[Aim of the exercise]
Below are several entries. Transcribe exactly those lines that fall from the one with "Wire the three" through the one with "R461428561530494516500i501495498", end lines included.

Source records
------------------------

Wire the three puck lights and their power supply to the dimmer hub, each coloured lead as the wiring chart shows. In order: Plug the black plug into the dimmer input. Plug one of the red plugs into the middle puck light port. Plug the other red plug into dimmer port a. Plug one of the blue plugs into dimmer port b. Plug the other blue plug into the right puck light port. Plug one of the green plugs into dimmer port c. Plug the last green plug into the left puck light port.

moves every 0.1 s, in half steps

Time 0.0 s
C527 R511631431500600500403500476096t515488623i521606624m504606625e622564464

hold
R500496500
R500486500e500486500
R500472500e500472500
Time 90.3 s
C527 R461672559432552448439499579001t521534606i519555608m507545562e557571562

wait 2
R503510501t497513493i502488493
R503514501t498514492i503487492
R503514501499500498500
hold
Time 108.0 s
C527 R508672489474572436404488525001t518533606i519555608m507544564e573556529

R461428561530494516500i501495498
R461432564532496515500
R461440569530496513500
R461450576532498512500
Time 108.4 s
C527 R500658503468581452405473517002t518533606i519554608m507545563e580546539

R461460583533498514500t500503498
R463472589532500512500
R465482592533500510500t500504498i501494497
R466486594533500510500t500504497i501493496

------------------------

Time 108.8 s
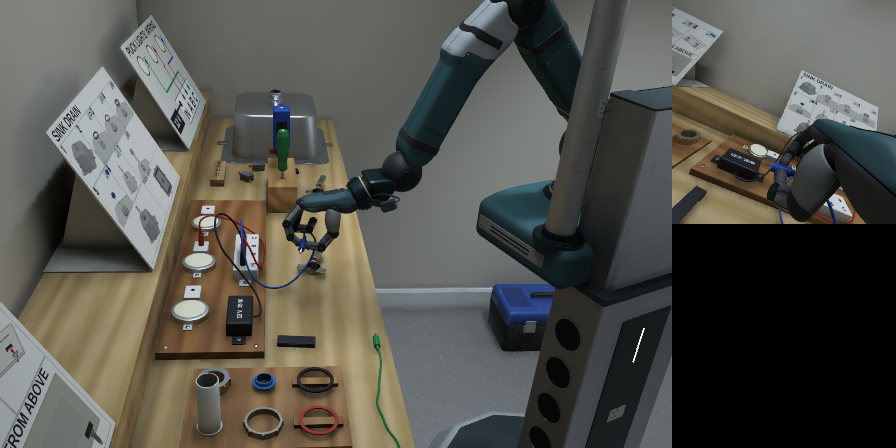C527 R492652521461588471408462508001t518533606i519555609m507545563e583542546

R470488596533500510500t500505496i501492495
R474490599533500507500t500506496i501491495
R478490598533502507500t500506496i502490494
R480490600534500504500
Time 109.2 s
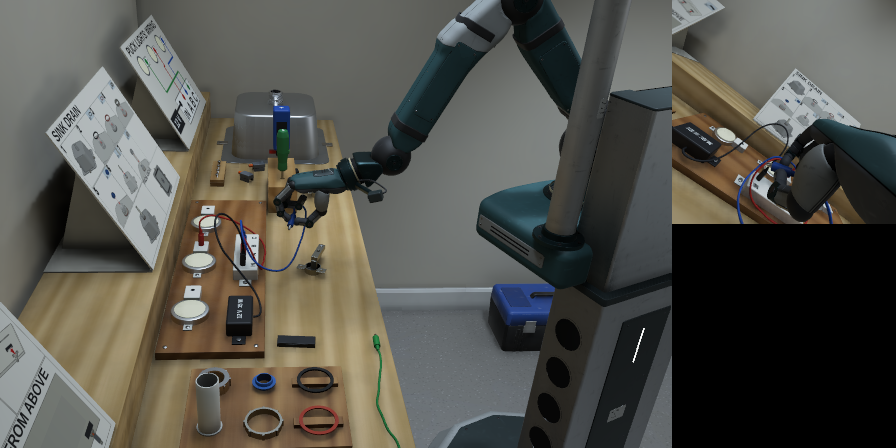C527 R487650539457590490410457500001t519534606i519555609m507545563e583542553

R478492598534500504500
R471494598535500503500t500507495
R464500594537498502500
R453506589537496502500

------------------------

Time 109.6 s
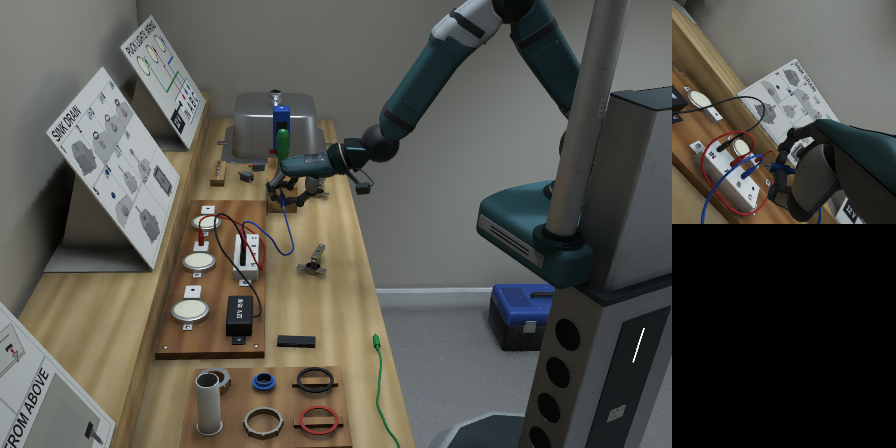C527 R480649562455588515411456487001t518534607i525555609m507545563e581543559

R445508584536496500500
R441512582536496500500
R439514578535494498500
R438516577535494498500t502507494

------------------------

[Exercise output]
Wire the three puck lights and their power supply to the dimmer hub, each coloured lead as the wiring chart shows. In order: Plug the black plug into the dimmer input. Plug one of the red plugs into the middle puck light port. Plug the other red plug into dimmer port a. Plug one of the blue plugs into dimmer port b. Plug the other blue plug into the right puck light port. Plug one of the green plugs into dimmer port c. Plug the last green plug into the left puck light port.

moves every 0.1 s, in half steps

Time 0.0 s
C527 R511631431500600500403500476096t515488623i521606624m504606625e622564464

hold
R500496500
R500486500e500486500
R500472500e500472500
Time 90.3 s
C527 R461672559432552448439499579001t521534606i519555608m507545562e557571562

wait 2
R503510501t497513493i502488493
R503514501t498514492i503487492
R503514501499500498500
hold
Time 108.0 s
C527 R508672489474572436404488525001t518533606i519555608m507544564e573556529

R461428561530494516500i501495498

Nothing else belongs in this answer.